6 of 186 comments (clear)

  1. First 10 Digits by mhaisley · · Score: 5, Insightful

    First 10 digit dialing, now this? Seems we could base somthing off of just the number its self, although that seems to be the way the idea is going.

    It looks like were getting ever closer to the point where I have to enter a username and password to make a phone call. Seriously folks, the phone is the simplest computer interface in the world, don't ruin it. I don't want email on my phone, and caller id on my tv, I want tv on my tv and other people on my phone!

    1. Re:First 10 Digits by mccalli · · Score: 5, Insightful
      If you think about it, if someone is trying to get a hold of you why should they have to try several distinct numbers and addresses?

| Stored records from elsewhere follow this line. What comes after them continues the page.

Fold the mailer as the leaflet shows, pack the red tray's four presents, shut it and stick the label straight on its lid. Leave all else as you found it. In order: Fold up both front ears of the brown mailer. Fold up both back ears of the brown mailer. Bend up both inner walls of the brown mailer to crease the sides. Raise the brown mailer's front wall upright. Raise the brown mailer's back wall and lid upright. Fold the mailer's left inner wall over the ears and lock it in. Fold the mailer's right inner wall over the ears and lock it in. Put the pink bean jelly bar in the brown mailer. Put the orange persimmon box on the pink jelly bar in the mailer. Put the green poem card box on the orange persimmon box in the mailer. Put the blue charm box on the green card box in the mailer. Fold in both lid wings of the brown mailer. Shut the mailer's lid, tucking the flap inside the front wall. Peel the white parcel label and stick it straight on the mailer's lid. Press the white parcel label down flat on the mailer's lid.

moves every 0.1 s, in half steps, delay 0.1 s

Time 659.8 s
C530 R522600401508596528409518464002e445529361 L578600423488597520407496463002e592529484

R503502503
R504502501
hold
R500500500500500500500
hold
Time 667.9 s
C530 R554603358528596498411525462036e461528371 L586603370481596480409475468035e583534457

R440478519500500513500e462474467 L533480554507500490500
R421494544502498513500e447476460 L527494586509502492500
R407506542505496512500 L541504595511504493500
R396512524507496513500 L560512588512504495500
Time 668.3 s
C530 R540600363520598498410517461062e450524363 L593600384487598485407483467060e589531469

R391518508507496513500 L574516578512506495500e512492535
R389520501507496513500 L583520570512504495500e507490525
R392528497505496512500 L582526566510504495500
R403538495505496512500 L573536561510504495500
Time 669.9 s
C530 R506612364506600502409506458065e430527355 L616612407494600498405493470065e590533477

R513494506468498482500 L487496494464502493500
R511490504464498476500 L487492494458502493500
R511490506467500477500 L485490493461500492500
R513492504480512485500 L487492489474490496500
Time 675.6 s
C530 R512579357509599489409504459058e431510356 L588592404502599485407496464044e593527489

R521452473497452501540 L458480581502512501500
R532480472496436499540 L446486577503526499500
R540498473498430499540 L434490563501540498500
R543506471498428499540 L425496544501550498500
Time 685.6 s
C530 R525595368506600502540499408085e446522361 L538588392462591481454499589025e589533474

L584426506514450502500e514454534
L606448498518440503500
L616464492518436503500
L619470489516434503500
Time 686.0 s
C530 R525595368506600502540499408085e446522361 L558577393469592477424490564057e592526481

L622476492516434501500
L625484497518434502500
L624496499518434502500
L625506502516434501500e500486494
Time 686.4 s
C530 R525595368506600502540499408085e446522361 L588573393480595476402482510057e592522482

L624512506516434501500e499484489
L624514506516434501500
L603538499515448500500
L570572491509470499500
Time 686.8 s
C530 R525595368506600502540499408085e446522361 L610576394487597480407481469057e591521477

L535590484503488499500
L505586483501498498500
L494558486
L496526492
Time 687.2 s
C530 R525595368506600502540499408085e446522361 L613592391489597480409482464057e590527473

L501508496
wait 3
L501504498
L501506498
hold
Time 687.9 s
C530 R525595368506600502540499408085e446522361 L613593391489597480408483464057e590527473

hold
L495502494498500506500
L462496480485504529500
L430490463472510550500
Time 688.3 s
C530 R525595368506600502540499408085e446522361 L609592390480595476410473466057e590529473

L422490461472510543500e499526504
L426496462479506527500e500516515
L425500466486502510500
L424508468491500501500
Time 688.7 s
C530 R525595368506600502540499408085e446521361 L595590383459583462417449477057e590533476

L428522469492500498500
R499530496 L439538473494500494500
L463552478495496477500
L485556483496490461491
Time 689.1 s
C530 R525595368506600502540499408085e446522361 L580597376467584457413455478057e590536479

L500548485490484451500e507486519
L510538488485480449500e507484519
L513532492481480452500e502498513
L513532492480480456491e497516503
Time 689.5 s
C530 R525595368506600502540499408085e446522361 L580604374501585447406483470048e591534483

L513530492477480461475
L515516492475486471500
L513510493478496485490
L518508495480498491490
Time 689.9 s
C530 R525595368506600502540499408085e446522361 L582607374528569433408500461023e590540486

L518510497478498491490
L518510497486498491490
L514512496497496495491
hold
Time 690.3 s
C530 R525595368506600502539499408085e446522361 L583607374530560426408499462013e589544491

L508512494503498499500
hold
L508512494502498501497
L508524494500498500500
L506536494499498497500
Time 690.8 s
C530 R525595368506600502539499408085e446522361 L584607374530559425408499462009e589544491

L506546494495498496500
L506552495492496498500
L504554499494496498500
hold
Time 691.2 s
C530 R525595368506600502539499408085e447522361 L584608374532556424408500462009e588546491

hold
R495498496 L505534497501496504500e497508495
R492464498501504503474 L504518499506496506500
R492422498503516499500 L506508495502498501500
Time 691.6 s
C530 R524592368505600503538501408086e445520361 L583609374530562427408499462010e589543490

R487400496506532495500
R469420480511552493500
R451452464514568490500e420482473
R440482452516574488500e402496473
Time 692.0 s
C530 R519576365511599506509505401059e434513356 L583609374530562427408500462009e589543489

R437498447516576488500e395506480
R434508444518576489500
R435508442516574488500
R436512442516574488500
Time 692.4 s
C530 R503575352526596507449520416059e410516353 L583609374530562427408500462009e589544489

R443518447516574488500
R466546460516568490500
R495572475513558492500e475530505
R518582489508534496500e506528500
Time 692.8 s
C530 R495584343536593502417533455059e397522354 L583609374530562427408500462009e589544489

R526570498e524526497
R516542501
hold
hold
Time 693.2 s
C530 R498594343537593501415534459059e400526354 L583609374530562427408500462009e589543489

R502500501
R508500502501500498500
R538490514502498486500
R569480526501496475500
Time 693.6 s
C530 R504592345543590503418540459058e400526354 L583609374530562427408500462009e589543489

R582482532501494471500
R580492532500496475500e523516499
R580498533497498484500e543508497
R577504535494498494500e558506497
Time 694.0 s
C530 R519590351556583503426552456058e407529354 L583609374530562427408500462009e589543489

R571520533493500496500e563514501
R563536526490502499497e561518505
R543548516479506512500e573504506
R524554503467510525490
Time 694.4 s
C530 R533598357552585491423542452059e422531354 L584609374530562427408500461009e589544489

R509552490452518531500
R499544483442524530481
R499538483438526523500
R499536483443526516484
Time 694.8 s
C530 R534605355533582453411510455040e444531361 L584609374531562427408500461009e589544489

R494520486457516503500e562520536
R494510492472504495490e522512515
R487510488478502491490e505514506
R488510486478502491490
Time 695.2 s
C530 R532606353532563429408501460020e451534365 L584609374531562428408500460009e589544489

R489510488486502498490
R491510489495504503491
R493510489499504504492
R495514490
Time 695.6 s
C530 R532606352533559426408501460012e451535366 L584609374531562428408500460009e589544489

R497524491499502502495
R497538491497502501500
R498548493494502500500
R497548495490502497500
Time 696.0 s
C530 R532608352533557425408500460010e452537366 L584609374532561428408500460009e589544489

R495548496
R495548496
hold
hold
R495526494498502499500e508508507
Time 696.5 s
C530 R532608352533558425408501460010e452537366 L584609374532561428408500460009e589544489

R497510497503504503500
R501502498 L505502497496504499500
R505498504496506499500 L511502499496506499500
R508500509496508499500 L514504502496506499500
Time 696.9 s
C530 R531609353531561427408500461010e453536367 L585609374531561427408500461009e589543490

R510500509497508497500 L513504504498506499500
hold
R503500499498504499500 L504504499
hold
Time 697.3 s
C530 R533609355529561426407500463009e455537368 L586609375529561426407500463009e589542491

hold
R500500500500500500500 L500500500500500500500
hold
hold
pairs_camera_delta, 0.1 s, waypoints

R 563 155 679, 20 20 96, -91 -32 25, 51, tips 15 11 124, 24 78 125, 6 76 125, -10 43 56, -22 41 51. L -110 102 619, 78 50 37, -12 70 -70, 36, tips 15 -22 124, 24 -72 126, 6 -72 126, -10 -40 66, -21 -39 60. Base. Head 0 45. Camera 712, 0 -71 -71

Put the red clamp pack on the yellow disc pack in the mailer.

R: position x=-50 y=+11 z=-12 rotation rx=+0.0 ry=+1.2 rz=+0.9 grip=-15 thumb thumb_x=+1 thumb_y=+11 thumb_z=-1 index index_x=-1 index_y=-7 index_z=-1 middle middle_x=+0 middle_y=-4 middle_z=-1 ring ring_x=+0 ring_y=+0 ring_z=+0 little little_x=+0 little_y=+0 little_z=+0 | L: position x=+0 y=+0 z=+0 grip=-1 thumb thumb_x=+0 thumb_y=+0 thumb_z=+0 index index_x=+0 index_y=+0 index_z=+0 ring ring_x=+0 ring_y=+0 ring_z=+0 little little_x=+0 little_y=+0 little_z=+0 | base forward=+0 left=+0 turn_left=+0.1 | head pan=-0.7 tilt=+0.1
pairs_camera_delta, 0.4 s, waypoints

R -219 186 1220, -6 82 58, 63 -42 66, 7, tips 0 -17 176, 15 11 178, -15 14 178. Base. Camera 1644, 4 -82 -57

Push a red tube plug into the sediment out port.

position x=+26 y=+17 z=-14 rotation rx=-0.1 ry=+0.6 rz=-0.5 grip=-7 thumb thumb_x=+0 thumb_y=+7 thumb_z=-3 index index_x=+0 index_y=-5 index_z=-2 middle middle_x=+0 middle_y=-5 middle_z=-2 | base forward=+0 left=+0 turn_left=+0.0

      Because I want them to.

      I answer the home landline nearly 100% of the time. I answer my mobile maybe 70% of the time (depends on location and context). I respond to email at a different frequency to my phone call response. And all that is before we take into account that I have several different email addresses for different purposes, and also four different phone numbers (two home landlines, one mobile, one work).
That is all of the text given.